I kind of agree although I always thought it was a little lacking info in BFD2 but then went to the other extreme in BFD3.
I like to know which tom I’m hitting so high, mid and floor tom naming is better in BFD3.
I also like to see what make of kit piece and size too for cymbals.
Seems like it’s a case of all or nothing.
The key map arrangement is more suited to the way I work in BFD3 with kick at the bottom, then snare, hats, toms, cymbals and percussion at the top but it is nice to not have to extend the piano roll half way across the page to reveal crucial info.

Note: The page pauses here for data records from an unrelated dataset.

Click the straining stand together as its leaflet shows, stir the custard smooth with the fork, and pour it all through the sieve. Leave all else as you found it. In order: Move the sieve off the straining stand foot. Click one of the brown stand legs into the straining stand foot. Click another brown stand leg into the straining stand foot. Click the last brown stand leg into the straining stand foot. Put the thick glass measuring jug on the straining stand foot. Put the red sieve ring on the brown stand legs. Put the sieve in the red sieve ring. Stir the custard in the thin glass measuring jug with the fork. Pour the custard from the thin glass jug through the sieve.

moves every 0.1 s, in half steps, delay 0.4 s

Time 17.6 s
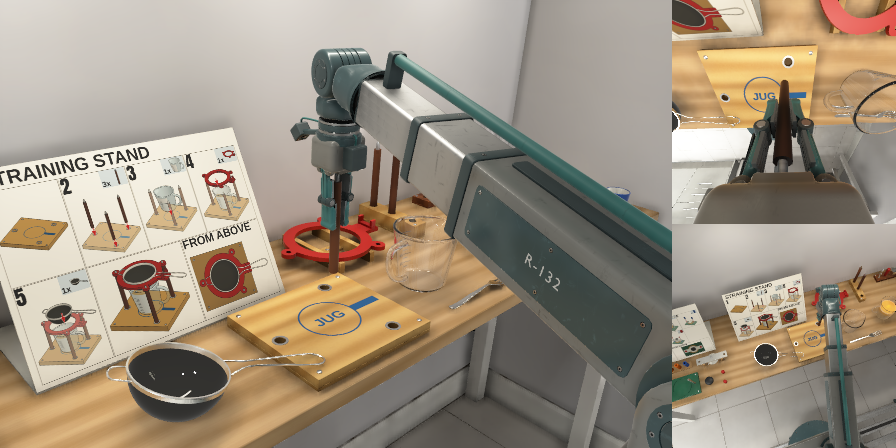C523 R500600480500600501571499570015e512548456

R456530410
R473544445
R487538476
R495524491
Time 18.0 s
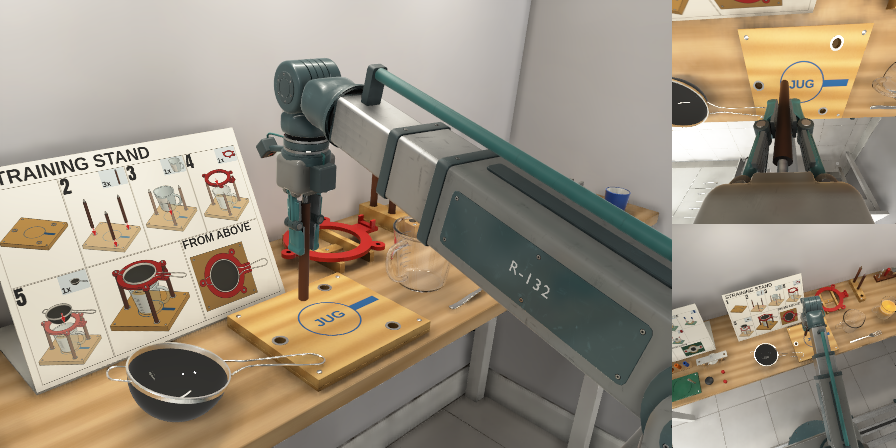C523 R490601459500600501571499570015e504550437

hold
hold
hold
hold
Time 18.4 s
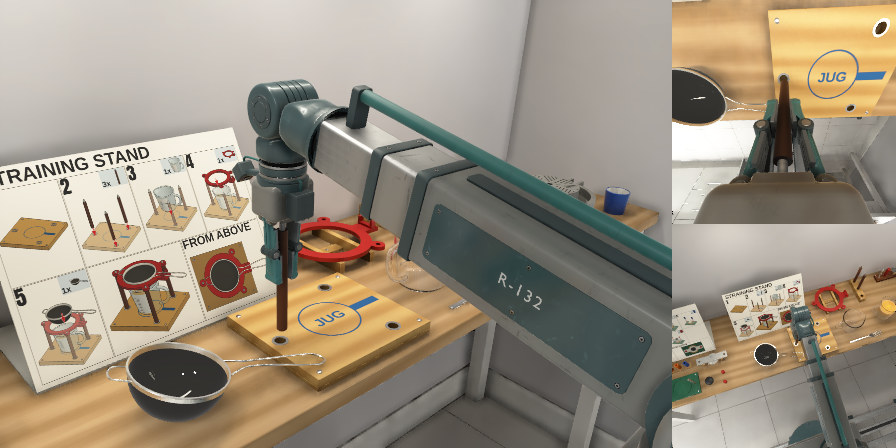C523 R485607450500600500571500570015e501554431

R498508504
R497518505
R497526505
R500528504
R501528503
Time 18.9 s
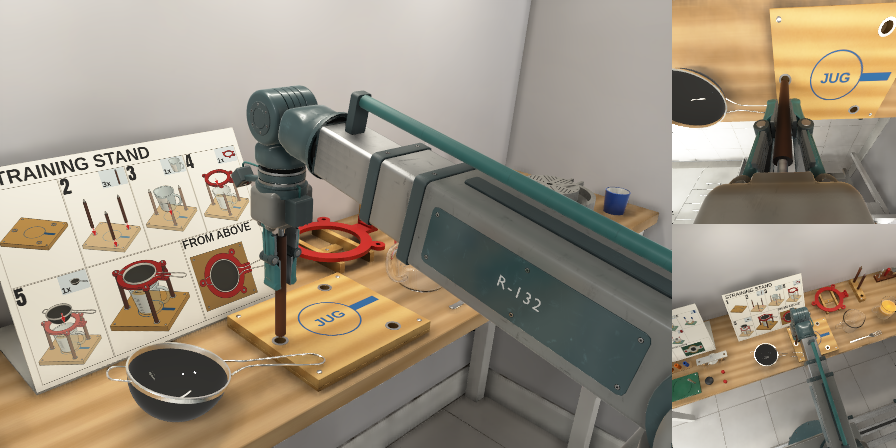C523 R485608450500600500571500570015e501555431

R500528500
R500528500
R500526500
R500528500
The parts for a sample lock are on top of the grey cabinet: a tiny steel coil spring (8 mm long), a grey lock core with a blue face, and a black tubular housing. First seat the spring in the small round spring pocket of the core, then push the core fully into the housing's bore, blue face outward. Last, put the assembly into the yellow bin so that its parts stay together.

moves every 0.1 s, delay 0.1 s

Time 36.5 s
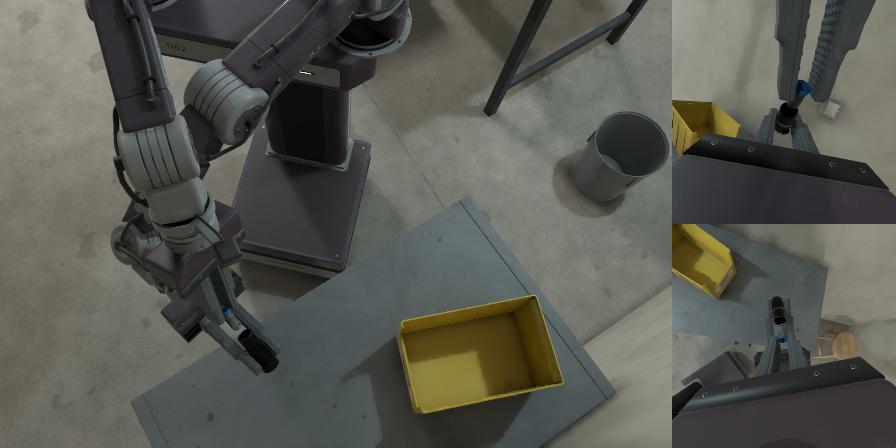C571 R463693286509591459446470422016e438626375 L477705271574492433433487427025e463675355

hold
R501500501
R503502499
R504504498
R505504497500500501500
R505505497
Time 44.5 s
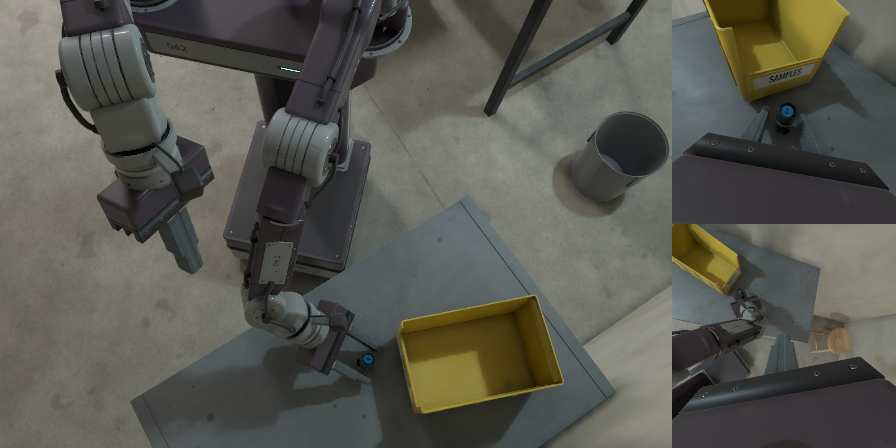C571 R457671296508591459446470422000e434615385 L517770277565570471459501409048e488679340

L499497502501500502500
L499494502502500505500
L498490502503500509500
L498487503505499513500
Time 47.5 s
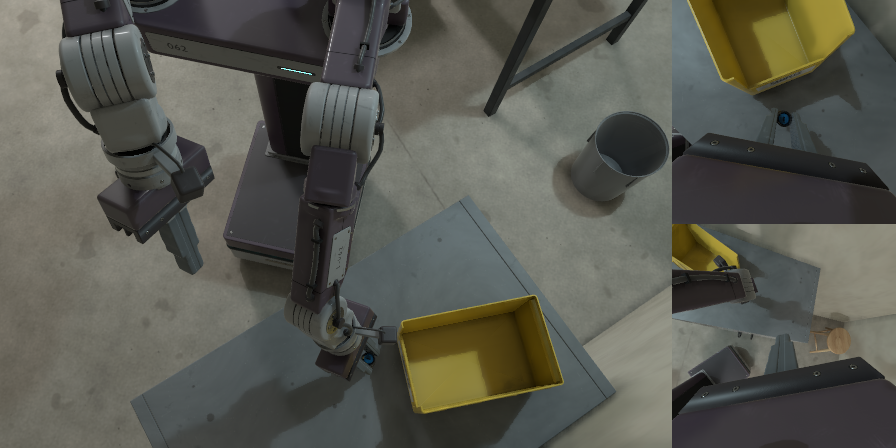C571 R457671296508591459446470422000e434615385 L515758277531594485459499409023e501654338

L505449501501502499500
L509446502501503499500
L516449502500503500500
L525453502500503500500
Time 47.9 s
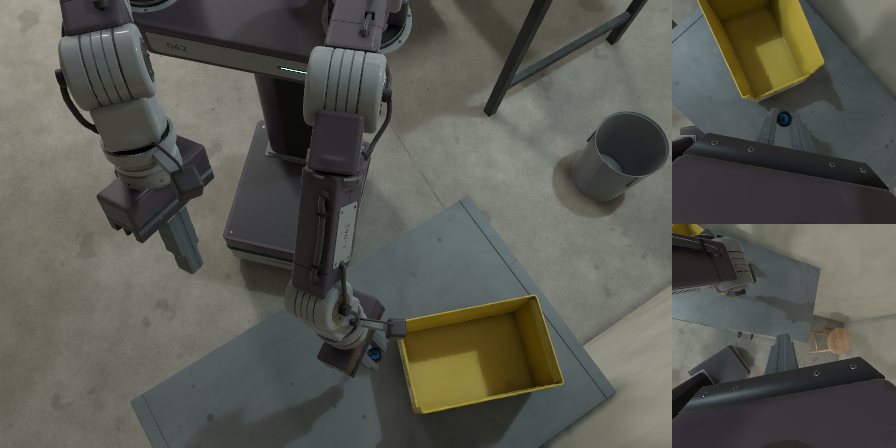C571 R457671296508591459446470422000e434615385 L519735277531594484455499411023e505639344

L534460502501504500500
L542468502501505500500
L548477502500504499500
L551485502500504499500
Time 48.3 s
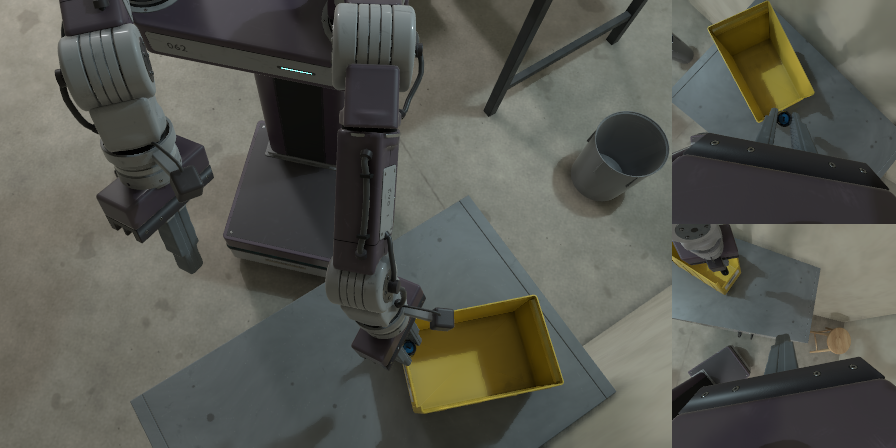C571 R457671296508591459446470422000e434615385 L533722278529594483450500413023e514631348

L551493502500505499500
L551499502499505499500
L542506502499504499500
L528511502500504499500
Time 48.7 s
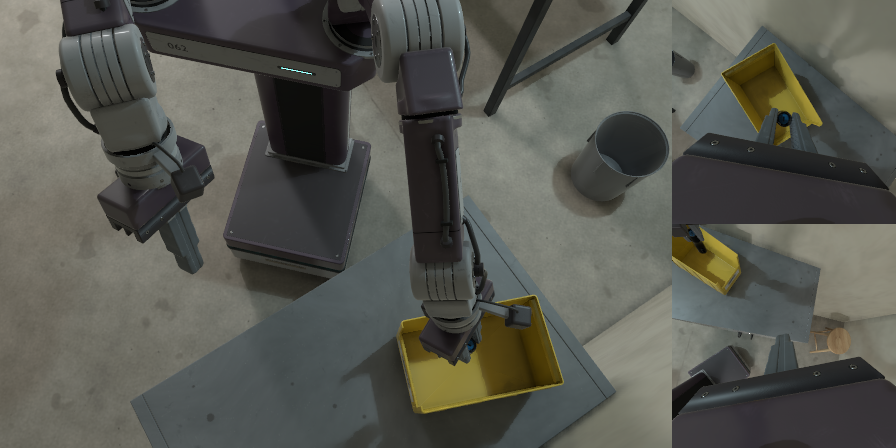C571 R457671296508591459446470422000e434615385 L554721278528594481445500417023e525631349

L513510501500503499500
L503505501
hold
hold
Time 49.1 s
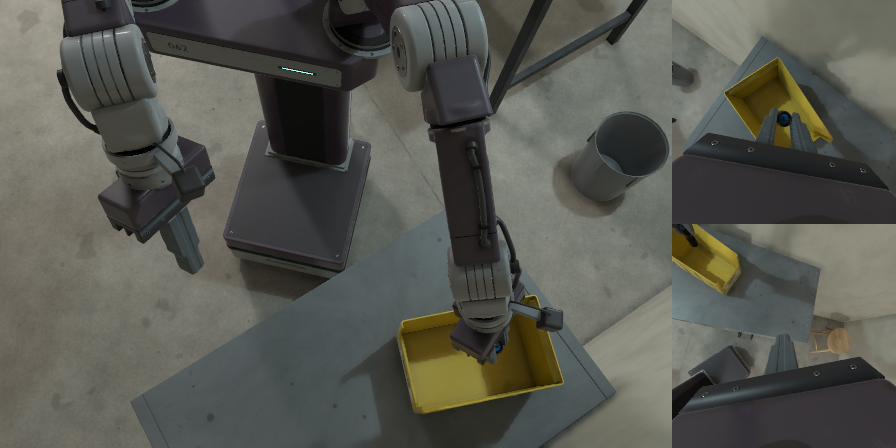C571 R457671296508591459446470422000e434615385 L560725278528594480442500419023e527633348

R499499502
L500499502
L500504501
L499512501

I think the main thing is that the specific kit piece name, with branding and so on, is redundant info here. What you want is just type and articulation. “Snare - drag”, “Hi-hat - half open”. Stuff like that.
And named toms, hi, mid and floor, BFD2 didn’t have that and neither did it have proper cymbal names, like crash, splash and ride, articulations aren’t quite enough for toms and cymbals.
Probably too much to ask to have it a user config type thing, so we can choose how much info we want to see.
Totally, and I do use those sometimes. But that misses the automatic mapping. I’ve got stuff with different keymaps and not having to manually stay on top of that is really useful.
You can do that in Cakewalk too. But it’s not dynamic like the default behaviour. If you update the keymap, or what’s loaded to what slot, in BFD, the changes are automatically reflected in the DAW. That’s a really useful (and I suspect under-noticed) feature.
This is one of the many areas where Pro Tools has fallen behind. All I get is a damn piano roll with no naming. Really makes it difficult to find kit pieces on the controller.